Background technology
The tunning of part microorganism especially mushroom is a kind of gel slurries of complexity, and it comprises product, cell, mycelia, and other biological matter composition.The traditional solid-liquid separating method of edible fungus fermented product adopts methods such as directly filtering, refilter after heat pre-treatment.Weak point existing for this method of direct filtration is: directly filter in the filtrate of gained the outer active material of the born of the same parents be only secreted in zymotic fluid, and active material is not released in mycelium cell, therefore with the edible mushroom functional beverage that this method is produced, its polysaccharide isoreactivity content of material is on the low side.Refilter after heat pre-treatment and refer to that tunning is after boiling, cold filtration, mycelium in heating process in cytolysis born of the same parents active material be discharged in zymotic fluid, therefore the filtrate activity substance content arrived of this method is higher, but due to high-temperature boiling process, a lot of active material can be decomposed and reduce the function of beverage itself.In addition, due to slurries thickness, be difficult to be separated, so traditional filter method is generally consuming time longer, running cost is higher.
Summary of the invention
For the deficiency existing for prior art, the object of the present invention is to provide a kind of solid-liquid separating method of tunning.
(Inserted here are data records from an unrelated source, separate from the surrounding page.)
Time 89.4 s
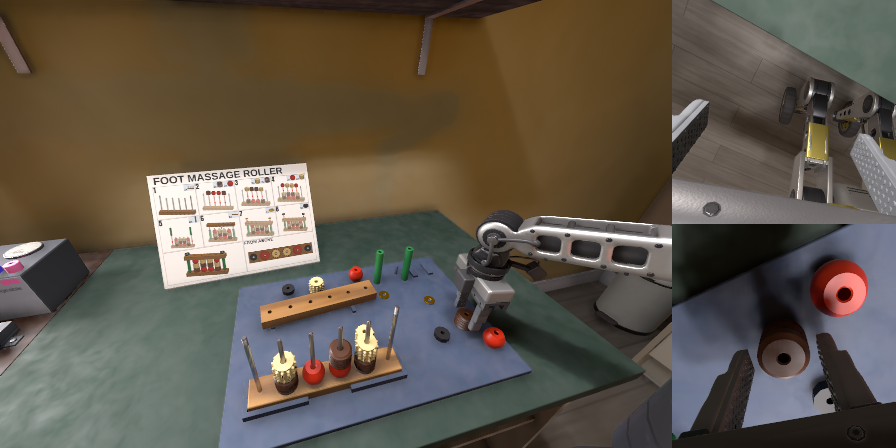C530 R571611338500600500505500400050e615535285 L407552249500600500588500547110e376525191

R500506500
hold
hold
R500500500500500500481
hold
The technical solution used in the present invention is:
A solid-liquid separating method for tunning, comprises the steps: after the process of tunning cryogenic freezing, melts, filtration or centrifugal.
As preferably, the process of described tunning cryogenic freezing refers to that first tunning being refrigerated to frozen water melts state altogether, is refrigerated to icing again after mechanical agitation fragmentation.
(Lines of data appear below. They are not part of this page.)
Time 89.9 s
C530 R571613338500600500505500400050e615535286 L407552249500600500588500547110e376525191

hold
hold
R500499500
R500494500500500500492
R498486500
Described mechanical agitation break process, refers to and stir 1-5 minute under the mixing speed of 100-300 rev/min.
As preferably, described centrifugal condition is rotating speed 3000-5000 rev/min, centrifugation time 3-5min.
As preferably, in tunning, add appropriate Na
2cO
3be conducive to the Separation of Solid and Liquid of fermentate.Preferred further, Na
2cO
3interpolation concentration be 0.05-0.1 g/100mL.
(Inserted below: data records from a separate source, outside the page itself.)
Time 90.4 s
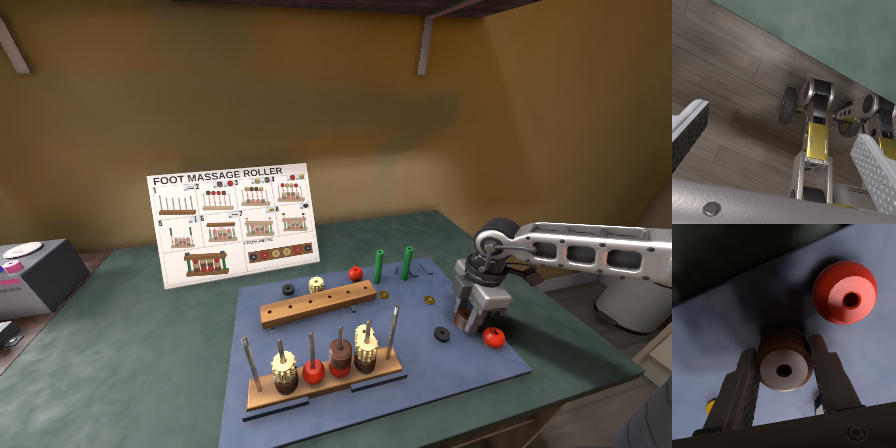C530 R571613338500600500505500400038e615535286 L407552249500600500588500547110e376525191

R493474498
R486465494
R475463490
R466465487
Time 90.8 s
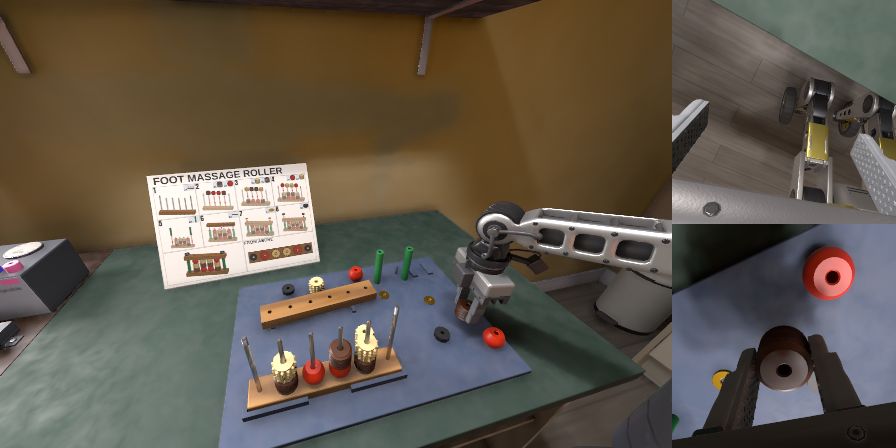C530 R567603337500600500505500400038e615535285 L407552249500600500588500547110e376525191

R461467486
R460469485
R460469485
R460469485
Described tunning refers to the not segregative product with viscosity higher after microbial liquid fermentation.
Described microorganism comprises and is not limited to following microorganism: Ganoderma Lucidum, camphor tree sesame bacterium, manyzoned polypore bacteria, hericium erinaceus, cordyceps, white fungus bacterium, flat mushroom bacterium, schizochytrium limacinum etc.
The invention has the beneficial effects as follows:
Adopt the high viscosity liquid tunning of freeze-thaw method process microorganism, Separation of Solid and Liquid speed is obviously accelerated, and in frozen-thaw process, cell rupture, content discharges, and increases activity substance content and the composition of filtrate, and K cryogenic treatment ensures that species activity is not destroyed.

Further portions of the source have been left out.